Low temperature germinability and ABA sensitivity in wheat cultivars with pre-harvest sprouting tolerance

Y. Ichinose^1*, T. Kuwabara², N. Iriki³ and K. Takata<sup>2

1</sup> National Institute of Crop Science, Tsukuba, Ibaraki 305-8518, Japan
² Dept. of Upland Agriculture Research, National Agricultural Research Center for Hokkaido Region, Memuro, 082-0071, Japan
³National Agricultural Research Center for Hokkaido Region, Sapporo, 062-8555, Japan

Summary

To prevent pre-harvest sprouting (PHS) in wheat, selection of genotypes that maintain dormancy and imbibe even at low temperature during grain development is receiving considerable attention in breeding programs. However, little information is available for the genetic variation in low temperature germinability and its relation to the abscisic acid (ABA) sensitivity of an embryo. To evaluate low temperature germinability and ABA sensitivity, grains of 30 cultivars with various levels of PHS tolerance were incubated in water or an ABA solution at different temperatures. When grains at the dough-ripe stage were germinated at 12°C, grain germinability and ABA sensitivity varied even in PHS-tolerant cultivars. The dormancy of some PHS-tolerant cultivars broke with loss of ABA sensitivity at low temperature, suggesting that tolerance to PHS is in part genetically independent of low temperature germinability. A close relationship was found between, low temperature germinability and the ABA sensitivity. For wheat production under cool moist conditions at maturity, it would be significant to develop cultivars that did not germinate at low temperature.

Key words: abscisic acid, low temperature germinability, pre-harvest sprouting, grain dormancy, Triticum aestivum

Introduction

Wheat (Triticum aestivum L.) cultivars are characterized by relatively weak embryo dormancy, and, under cool moist conditions at maturity, they show a developmental disorder and pre-harvest sprouting (PHS). PHS reduces grain yield and leads to deterioration in the milling performance and quality of the end product. The PHS problem often occurs in many major wheat growing areas of the world (Allan 2000). As reviewed by Li and Foley (1997), several morphological and physiological traits influence the expression of PHS, and grain dormancy is considered to be the most important factor in controlling PHS damage.
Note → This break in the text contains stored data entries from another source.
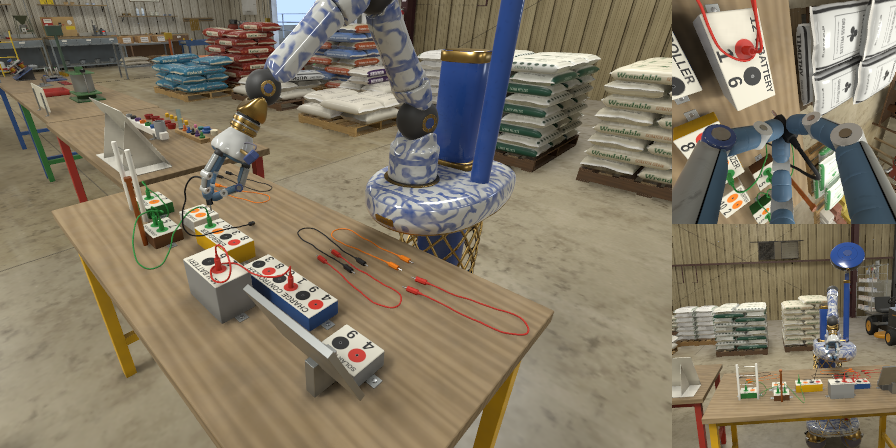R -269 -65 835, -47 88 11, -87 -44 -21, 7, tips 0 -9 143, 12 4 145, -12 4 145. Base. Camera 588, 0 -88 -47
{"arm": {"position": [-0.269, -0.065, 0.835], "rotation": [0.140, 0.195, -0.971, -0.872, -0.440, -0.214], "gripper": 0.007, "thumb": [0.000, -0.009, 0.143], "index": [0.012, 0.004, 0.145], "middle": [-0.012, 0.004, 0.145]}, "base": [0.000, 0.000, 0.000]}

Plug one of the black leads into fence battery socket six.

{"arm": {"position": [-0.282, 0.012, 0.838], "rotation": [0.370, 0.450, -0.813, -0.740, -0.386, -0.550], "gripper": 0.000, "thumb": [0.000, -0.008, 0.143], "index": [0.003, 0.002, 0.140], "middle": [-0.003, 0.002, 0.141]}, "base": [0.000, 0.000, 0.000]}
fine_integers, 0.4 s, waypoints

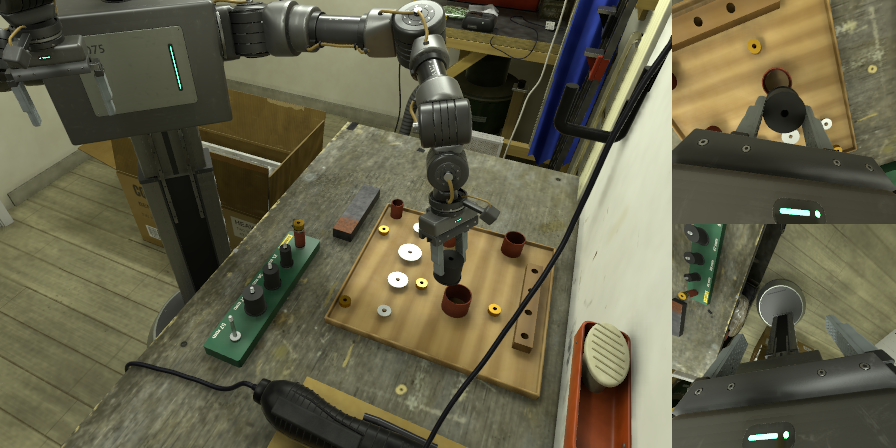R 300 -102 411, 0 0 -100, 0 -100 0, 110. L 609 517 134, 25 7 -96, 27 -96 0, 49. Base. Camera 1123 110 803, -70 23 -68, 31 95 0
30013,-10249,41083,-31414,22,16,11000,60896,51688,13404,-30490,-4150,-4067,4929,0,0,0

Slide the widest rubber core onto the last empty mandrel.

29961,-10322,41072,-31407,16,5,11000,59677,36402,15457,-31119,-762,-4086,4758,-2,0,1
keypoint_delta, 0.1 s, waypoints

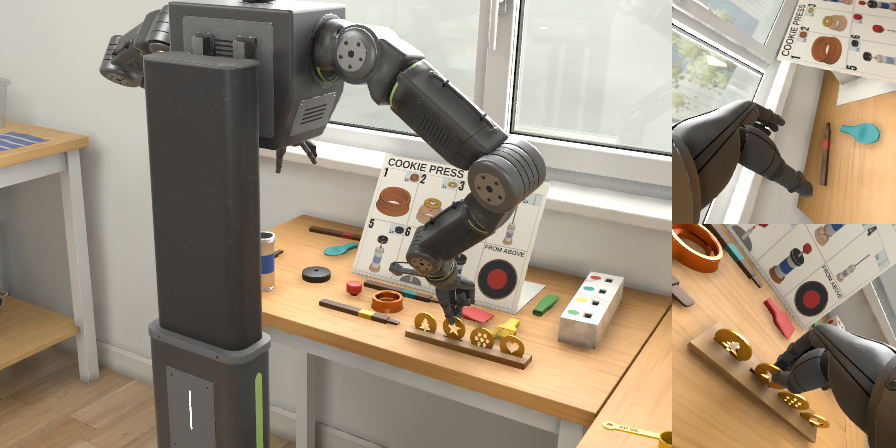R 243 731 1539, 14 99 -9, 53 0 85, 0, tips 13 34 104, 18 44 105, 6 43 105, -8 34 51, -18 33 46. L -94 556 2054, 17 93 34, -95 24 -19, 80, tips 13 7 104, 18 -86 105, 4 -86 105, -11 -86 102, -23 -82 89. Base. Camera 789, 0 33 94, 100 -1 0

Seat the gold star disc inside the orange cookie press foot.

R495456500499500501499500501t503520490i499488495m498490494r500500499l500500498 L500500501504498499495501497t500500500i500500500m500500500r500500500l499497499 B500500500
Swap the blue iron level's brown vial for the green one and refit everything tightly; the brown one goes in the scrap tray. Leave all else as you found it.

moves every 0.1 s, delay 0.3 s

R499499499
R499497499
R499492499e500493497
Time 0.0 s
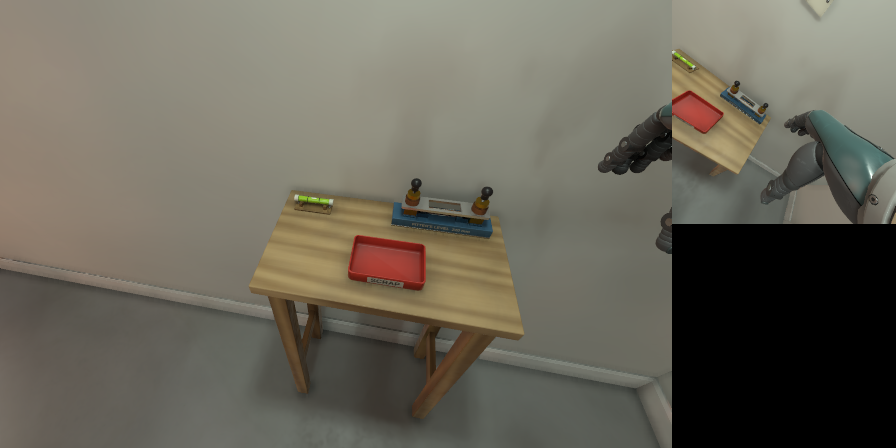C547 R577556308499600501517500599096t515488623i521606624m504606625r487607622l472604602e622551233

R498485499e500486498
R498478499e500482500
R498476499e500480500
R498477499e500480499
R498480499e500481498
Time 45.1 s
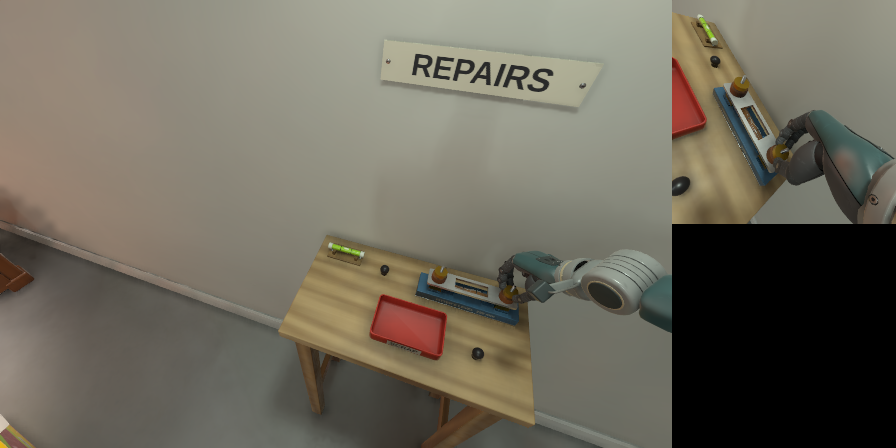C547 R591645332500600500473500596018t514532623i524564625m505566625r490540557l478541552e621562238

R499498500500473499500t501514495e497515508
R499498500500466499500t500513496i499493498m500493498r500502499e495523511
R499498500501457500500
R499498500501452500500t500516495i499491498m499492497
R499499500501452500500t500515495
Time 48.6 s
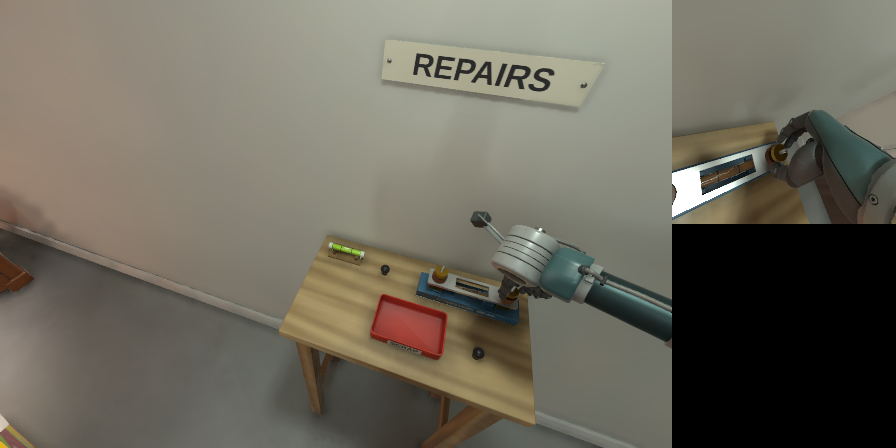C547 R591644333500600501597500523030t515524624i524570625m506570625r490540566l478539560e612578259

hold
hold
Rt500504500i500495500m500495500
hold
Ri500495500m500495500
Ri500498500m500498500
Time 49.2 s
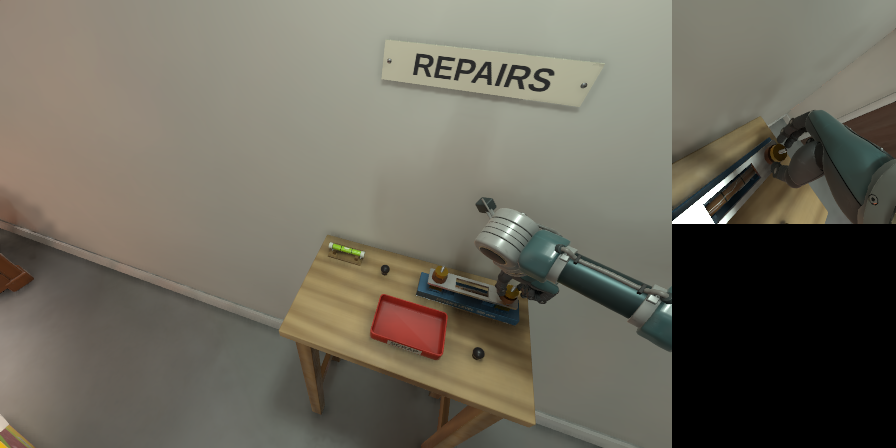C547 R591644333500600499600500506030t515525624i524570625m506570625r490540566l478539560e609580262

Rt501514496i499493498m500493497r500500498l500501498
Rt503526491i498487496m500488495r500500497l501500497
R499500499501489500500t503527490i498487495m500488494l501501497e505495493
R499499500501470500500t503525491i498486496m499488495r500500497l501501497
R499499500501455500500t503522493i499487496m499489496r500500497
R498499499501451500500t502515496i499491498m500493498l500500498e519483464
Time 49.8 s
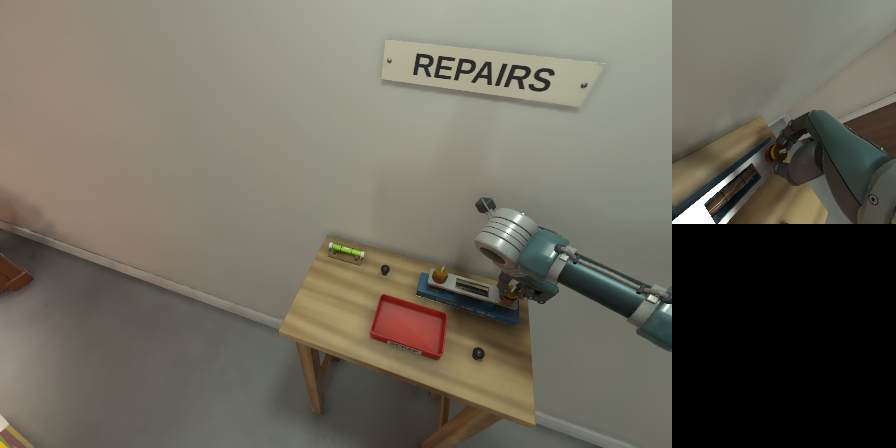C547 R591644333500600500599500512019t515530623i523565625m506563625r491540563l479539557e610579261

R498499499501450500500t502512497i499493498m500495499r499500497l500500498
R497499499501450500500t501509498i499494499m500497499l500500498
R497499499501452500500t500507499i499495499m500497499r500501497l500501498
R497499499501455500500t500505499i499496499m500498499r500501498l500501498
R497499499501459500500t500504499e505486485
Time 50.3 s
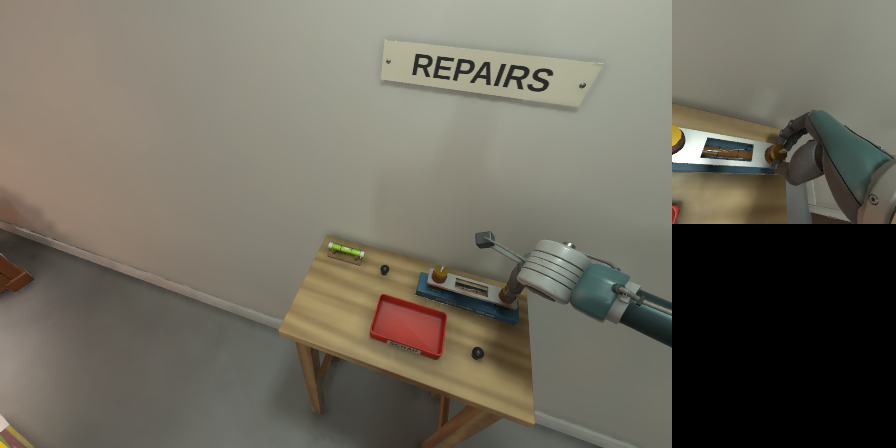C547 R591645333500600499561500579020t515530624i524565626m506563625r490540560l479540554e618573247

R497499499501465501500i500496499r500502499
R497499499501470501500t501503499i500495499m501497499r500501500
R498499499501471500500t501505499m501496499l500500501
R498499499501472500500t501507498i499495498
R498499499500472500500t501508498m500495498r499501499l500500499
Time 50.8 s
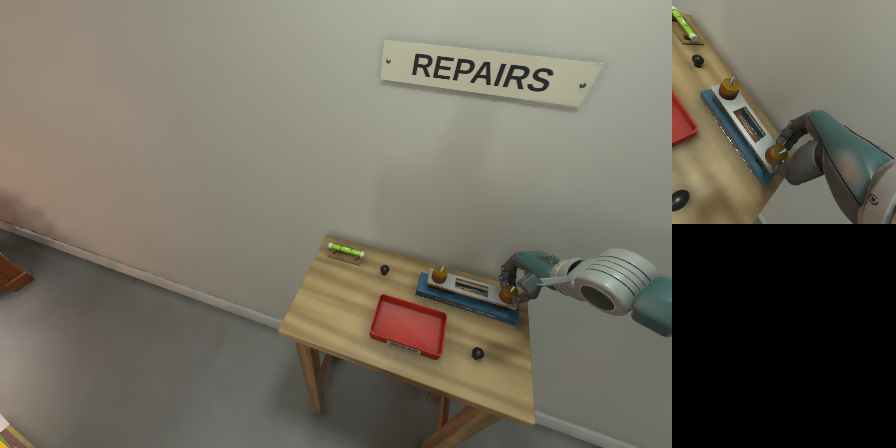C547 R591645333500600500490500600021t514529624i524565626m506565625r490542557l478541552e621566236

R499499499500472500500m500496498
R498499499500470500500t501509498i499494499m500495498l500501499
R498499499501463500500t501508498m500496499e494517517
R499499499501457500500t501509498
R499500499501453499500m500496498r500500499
While high levels of dormancy are required to improve wheat cultivars, many environmental factors influence dormancy. Temperature and moisture during grain development and after ripening are especially important (George 1967; King 1993). While it has been reported that low temperatures during grain development enhance the level of grain dormancy (Kuwabara and Maeda 1979), mature wheat grains show dormancy when incubated at above 20°C but not below 12°C (Bewley and Black 1994). In turn, dormancy breaking at low temperature would lead to a problem in several wheat production areas where grain develops under relatively high humidity and cool temperatures of 12°C or less. This is the case in Japan, especially in Hokkaido. Therefore, selection of genotypes that maintain dormancy and imbibe even at low temperature during grain development has received considerable attention in breeding programs (Osanai and Amano 1996; Amano et al. 1999; Osanai and Amano 1999). By recurrent selection for low temperature germinability, Osanai and Amano (1993) developed a series of genotypes that are tolerant to PHS because they lack altogether or have weak low temperature germinability. On the other hand, Walker-Simmons (1987) indicated that the abscisic acid (ABA) sensitivity of the embryo was related to grain dormancy and PHS resistance. Noda and Kanzaki (1988) reported on the effectiveness of selection for ABA-sensitive genotypes by applying ABA to whole grains that almost lacked grain dormancy. This was done because embryo sensitivity to ABA of a PHS-tolerant cultivar is maintained even after its dormancy disappears. However, little information is available for genetic variation in low temperature germinability and its relation to the ABA sensitivity of the embryo.

In the present study, to evaluate the low temperature germinability and ABA sensitivity, germination tests were conducted at different incubation temperatures using 30 cultivars with various levels of PHS tolerance.